Dutch Queen Beatrix and Rijksmuseum director Wim Pijbes at the re-opening of the Rijksmuseum in Amsterdam in 2013.
Photo: Robin Utrecht/AFP/Getty Images.

Wim Pijbes, director of the Rijksmuseum in Amsterdam for seven and a half years, is leaving to head up Voorlinden, a new private museum and nature reserve in Wassenaar, a tony suburb of the Hague. He’ll start his new job in July, and the museum, dedicated to contemporary art and now under construction, is scheduled to open in September.

Voorlinden will display the collection of chemical industry magnate Joop van Caldenborgh, whose personal holdings include works by Richard Artschwager, Sylvie Fleury, Dan Graham, Henry Moore, Tom Otterness, and Giuseppe Penone. The museum is adjacent to his home, and the 40-hectare grounds will display a James Turrell “Skyspace” and a steel sculpture by Richard Serra.

The unusual move—a half-dozen experts on the subject, surveyed by artnet News, said they could think of no similar instance—comes as the number of private museums grows worldwide, now topping 300, which even outnumbers art fairs, of which the Art Newspaper’s 2015 fair calendar lists 269. What’s more, more than two-thirds of them were founded in the last fifteen years, fully half of them between 2000 and 2010, according to a recent report by Larry’s List.

A 2015 article in the New York Times pointed out that the lack of curators at these institutions, and their proximity to their founders’ homes, suggest that the founding collectors haven’t really relinquished control to a public institution, though they generally get the tax benefits of an actual donation to a nonprofit.

The first temporary exhibition at the new museum, designed by Dutch architecture firm KraaijVanger, will be devoted to Ellsworth Kelly, and the museum’s collection includes works by Ai Weiwei, Rineke Dijkstra, Tracey Emin, Damien Hirst, Anselm Kiefer, Yayoi Kusama, and Henri Matisse.

Pijbes, 55, took the reins at the Rijksmuseum in July 2008, and during his time at the helm he oversaw the reopening of the museum after a dramatic renovation that necessitated a decade-long closure. The overhaul, by Spanish architectural firm Cruz y Ortiz, cost some €375 million ($406.7 million at current exchange rates) and was plagued by delays.

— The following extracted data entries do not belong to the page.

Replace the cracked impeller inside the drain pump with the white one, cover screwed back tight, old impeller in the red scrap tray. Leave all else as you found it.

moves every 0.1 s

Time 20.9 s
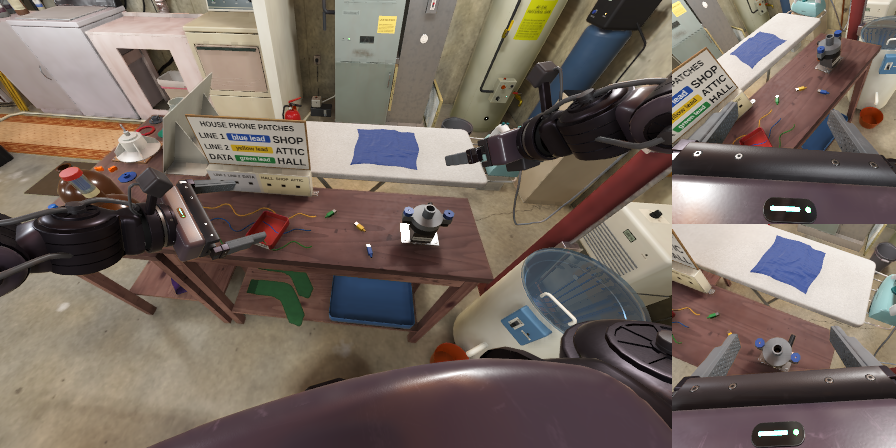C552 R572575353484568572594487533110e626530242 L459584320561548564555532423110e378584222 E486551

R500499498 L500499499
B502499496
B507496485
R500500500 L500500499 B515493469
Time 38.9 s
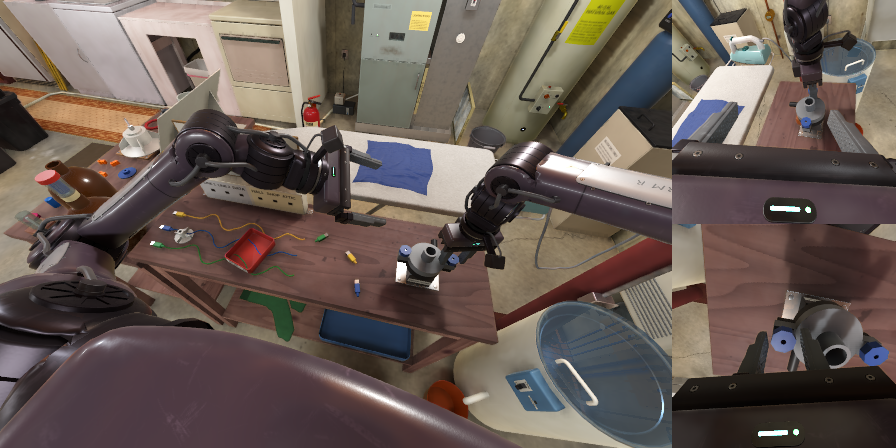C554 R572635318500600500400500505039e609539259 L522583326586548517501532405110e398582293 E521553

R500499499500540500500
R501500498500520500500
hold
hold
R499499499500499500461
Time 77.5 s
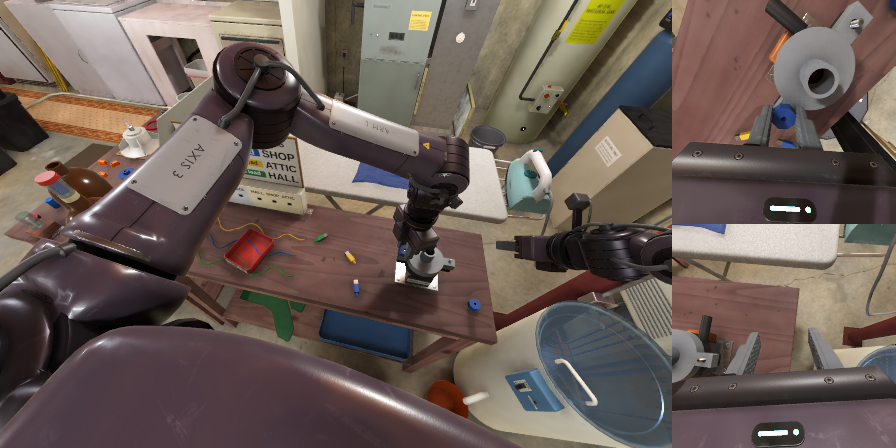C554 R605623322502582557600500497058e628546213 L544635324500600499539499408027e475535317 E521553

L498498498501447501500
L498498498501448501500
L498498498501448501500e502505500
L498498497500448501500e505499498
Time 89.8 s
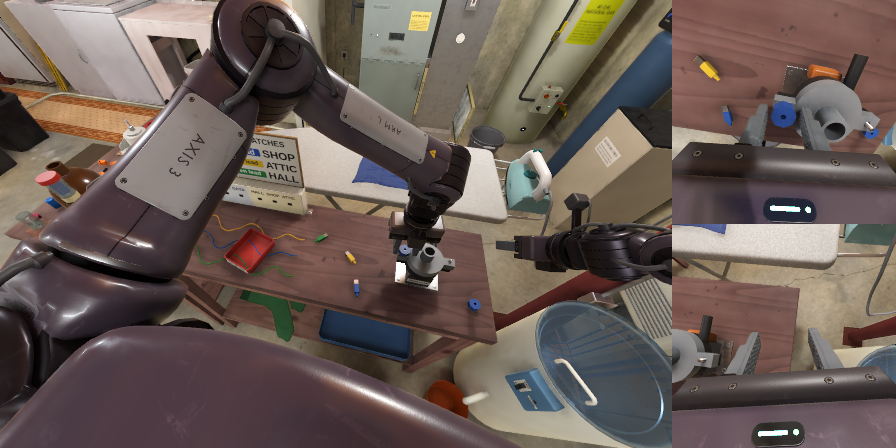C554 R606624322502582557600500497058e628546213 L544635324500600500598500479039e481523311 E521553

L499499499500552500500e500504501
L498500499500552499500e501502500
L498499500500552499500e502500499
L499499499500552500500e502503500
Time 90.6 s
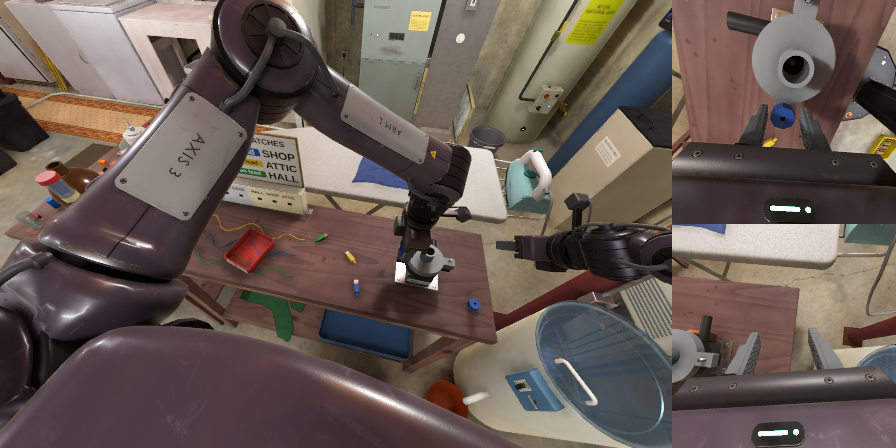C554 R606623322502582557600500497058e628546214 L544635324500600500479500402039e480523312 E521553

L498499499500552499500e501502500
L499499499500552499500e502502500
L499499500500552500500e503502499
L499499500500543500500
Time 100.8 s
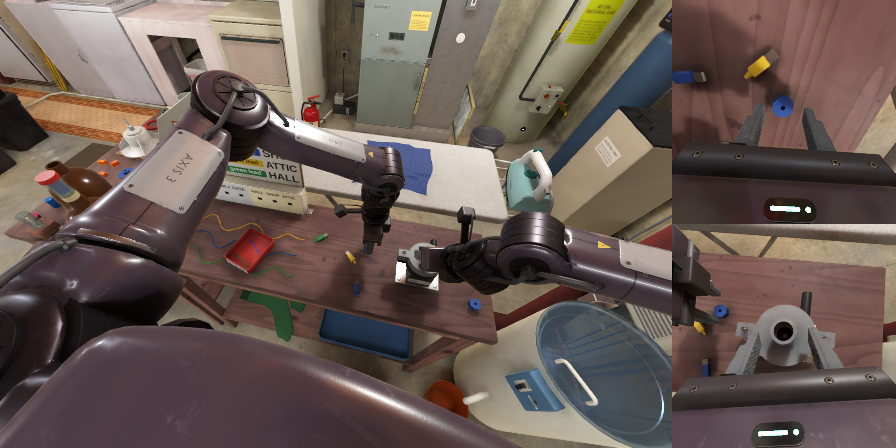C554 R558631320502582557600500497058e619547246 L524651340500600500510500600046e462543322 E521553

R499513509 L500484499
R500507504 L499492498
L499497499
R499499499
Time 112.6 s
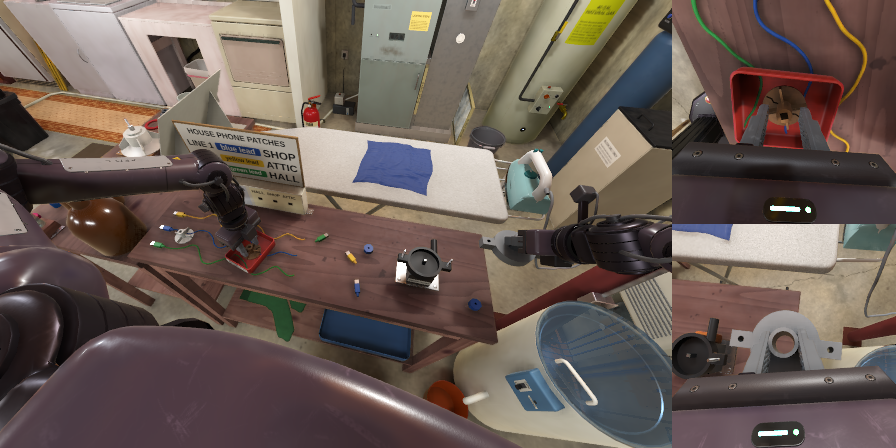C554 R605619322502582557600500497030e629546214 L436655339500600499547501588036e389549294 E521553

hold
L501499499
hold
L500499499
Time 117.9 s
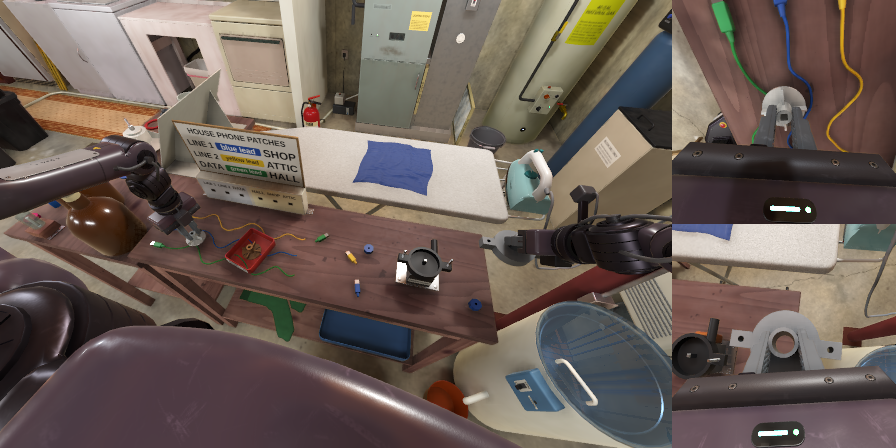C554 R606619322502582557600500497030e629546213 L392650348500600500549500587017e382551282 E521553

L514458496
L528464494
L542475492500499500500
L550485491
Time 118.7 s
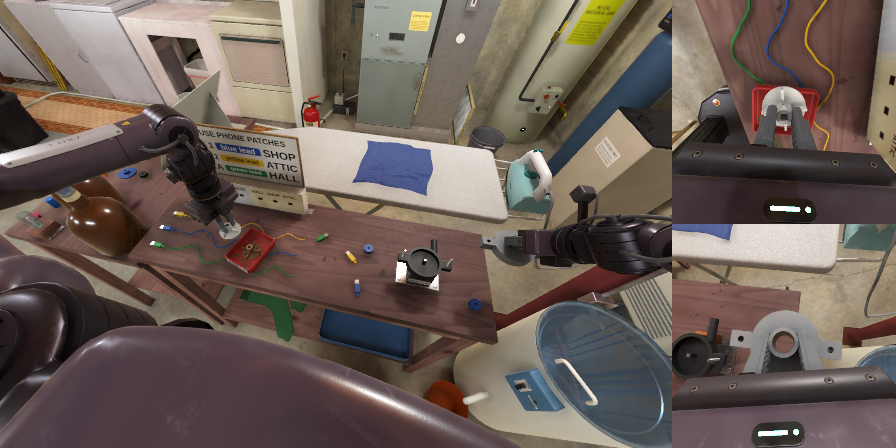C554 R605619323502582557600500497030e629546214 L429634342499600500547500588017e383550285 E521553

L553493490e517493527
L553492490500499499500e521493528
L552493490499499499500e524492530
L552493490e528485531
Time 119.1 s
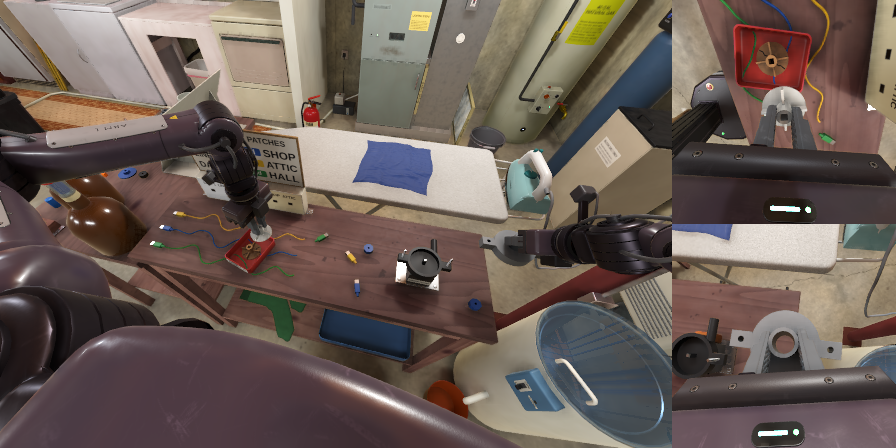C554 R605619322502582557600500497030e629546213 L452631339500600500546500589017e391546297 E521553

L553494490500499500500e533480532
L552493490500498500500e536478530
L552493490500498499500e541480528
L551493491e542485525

“The building is now open and thanks to our internationally renowned website the collection is visible to all,” Pijbes said in a press release.

The Rijksmuseum reopened to plaudits including the European Museums Forum’s 2015 European Museum of the Year designation. “This is a great museum, at the height of its powers, providing a rich experience to the public, and a socially aware outreach program for visitors of all ages,” the Forum said. Visitor numbers doubled to 2.4 million in 2015, according to the museum.

“With his relentless energy and motivation, Wim Pijbes has played a crucial role to reshape the Rijksmuseum to what it actually is: a world class institution of art and history,” said Jaap de Hoop Scheffer, chairman of the museum’s board, in a statement.